MUMBAI: Friday’s rate cut by the Reserve Bank of India is expected to take several months to fully reflect on lending and deposit rates, because of a liquidity deficit faced by banks, stiff competition for deposits and the resultant high cost of funds.While the rate cut is intended to ease financial conditions, experts suggest the broader effect on the banking system – particularly on loans linked to the marginal cost of funds-based lending rate (MCLR) and deposits – will not be immediate, although repo-linked borrowers have immediately benefited.

“The transmission of Friday’s cut to bank lending rates for new loans would take time because the cost of funds for banks is sticky, given the competition for deposits,” said Crisil Ratings senior director Ajit Velonie. “Banks may price this in through a wider spread over the benchmark rate.”

Velonie added that while a rising proportion of floating-rate loans, now accounting for over 40% of the total loan book, is benchmarked to external rates which tend to move in tandem with the RBI‘s repo rate, repricing on the assets side is likely to occur faster than on the liabilities side. This indicates that loan rates could adjust more swiftly than deposit rates.

The RBI’s 25-basis-point cut in the policy repo rate was the first reduction in almost five years, following a series of increases from May 2022 to February 2023. Before the tightening cycle, the central bank had reduced the repo rate by 250 basis points between February 2019 and March 2020. Since then, the repo rate has been maintained at 6.5%.

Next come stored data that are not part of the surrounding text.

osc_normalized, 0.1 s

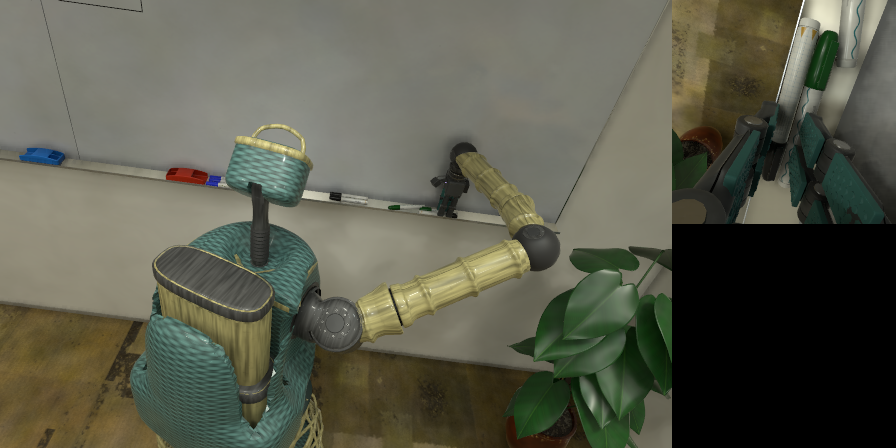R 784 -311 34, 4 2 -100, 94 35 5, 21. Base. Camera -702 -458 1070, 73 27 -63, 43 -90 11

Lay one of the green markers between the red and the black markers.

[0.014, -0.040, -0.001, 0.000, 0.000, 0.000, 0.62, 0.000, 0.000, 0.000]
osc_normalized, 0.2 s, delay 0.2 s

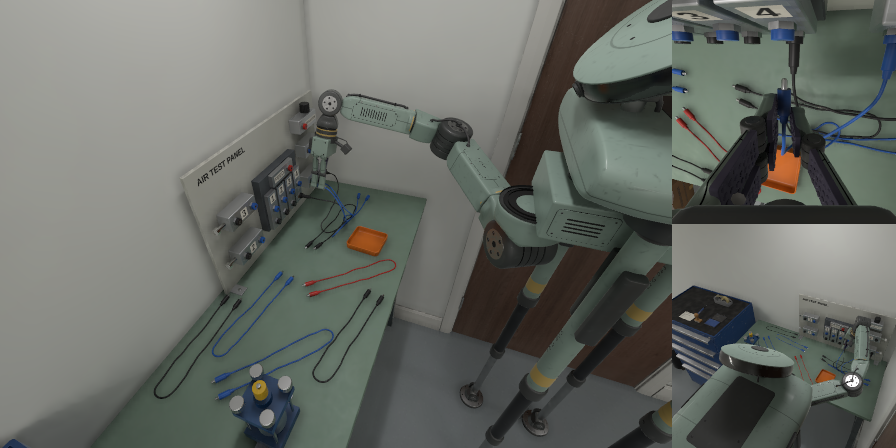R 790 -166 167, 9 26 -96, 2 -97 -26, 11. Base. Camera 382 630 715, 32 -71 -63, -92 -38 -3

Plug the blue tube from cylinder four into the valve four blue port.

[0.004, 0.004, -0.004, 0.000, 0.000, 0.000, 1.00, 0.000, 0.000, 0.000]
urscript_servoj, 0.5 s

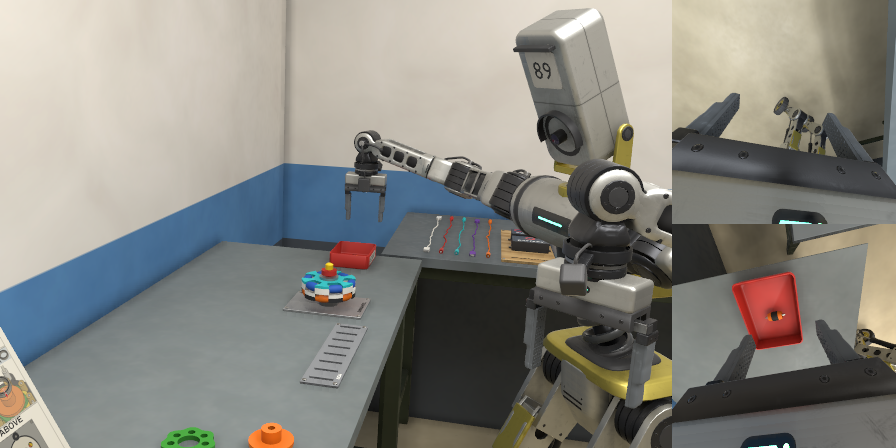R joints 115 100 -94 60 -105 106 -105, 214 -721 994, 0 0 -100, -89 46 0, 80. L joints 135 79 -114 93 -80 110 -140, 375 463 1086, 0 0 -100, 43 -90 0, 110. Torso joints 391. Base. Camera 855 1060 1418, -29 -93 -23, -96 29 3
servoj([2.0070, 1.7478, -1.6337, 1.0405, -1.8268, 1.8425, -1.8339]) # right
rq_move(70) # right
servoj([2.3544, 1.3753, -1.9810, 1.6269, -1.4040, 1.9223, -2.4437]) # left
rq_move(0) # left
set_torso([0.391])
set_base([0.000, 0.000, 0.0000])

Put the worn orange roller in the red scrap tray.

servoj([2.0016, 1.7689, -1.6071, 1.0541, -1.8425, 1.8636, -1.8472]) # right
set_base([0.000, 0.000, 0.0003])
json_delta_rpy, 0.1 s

“Sustained transmission of interest rate cuts may require a surplus liquidity environment,” said Suyash Choudhary, head of fixed income at Bandhan AMC. “From next quarter, as the credit ‘lean’ season begins and core liquidity improves further – including from an expected hefty RBI dividend – the transmission process can commence in a more broad-based fashion.”However, experts have raised concerns about the future liquidity situation. After showing improvement in February 2025, system liquidity is projected to face a deficit of up to ?2.5 lakh crore by the end of March 2025 if the RBI does not implement additional liquidity measures. Such a deficit would put pressure on the transmission process and could delay the full impact of the rate cut on the economy.Confederation of Indian Industry director-general Chandrajit Banerjee expressed optimism about the potential long-term benefits of liquidity easing measures. “The recent series of liquidity easing measures introduced over the past two weeks will aid in the effective transmission of the rate cut to the productive sectors of the economy,” he said.

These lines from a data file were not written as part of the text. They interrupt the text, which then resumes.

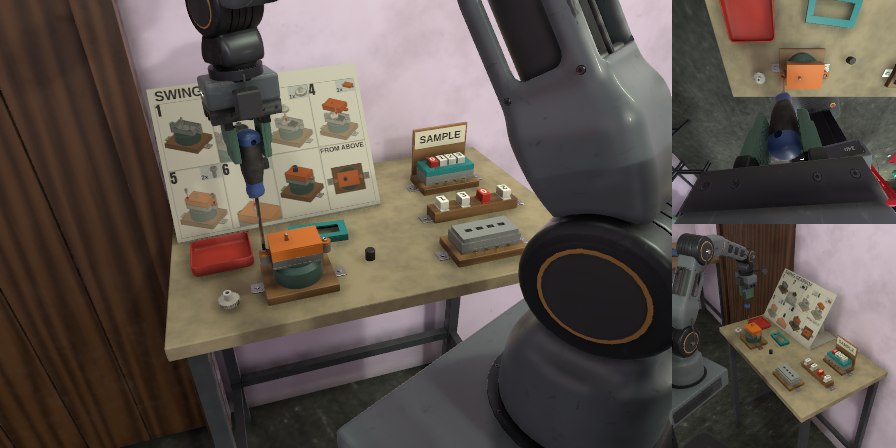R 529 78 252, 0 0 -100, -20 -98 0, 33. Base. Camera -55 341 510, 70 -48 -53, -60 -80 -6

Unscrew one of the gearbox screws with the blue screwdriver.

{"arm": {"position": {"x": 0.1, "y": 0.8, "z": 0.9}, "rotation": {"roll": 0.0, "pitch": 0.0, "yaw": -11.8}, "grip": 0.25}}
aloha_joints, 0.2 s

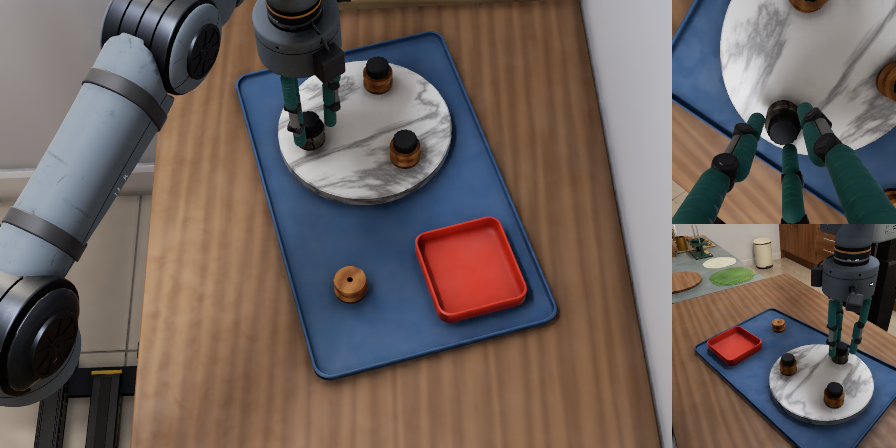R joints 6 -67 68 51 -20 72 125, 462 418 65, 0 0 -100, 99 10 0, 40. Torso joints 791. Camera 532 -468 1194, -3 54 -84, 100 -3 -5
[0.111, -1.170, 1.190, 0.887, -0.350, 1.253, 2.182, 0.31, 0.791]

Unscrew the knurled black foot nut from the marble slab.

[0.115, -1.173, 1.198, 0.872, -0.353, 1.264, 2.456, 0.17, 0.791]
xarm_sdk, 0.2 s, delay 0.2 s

While the immediate impact of the rate cut on loans linked to external benchmarks is expected to be noticeable, experts suggest that the effect on MCLR-linked loans will take two quarters to materialise due to the typical six-month reset periods on such loans. As a result, banks will likely implement these changes in June or December, with revised rates taking effect in January and July, respectively.

On the deposit side, many ongoing deposits are already fixed, meaning the rate cuts will only affect new deposits. The timing of these changes will depend on the tenor of the deposits, but banks are expected to gradually adjust deposit rates for new inflows as the full impact of the rate cut takes effect.

“We will see an immediate impact on loans linked to external benchmarks,” RBI deputy governor Swaminathan J said on Friday while addressing the media. “In loans linked to MCLR, it will take two quarters for the effect to play out. The existing deposits will be carried on the contracted rate; only the new deposits will see changes. So, monetary policy transmission to deposit rates will also take about two quarters,” he said.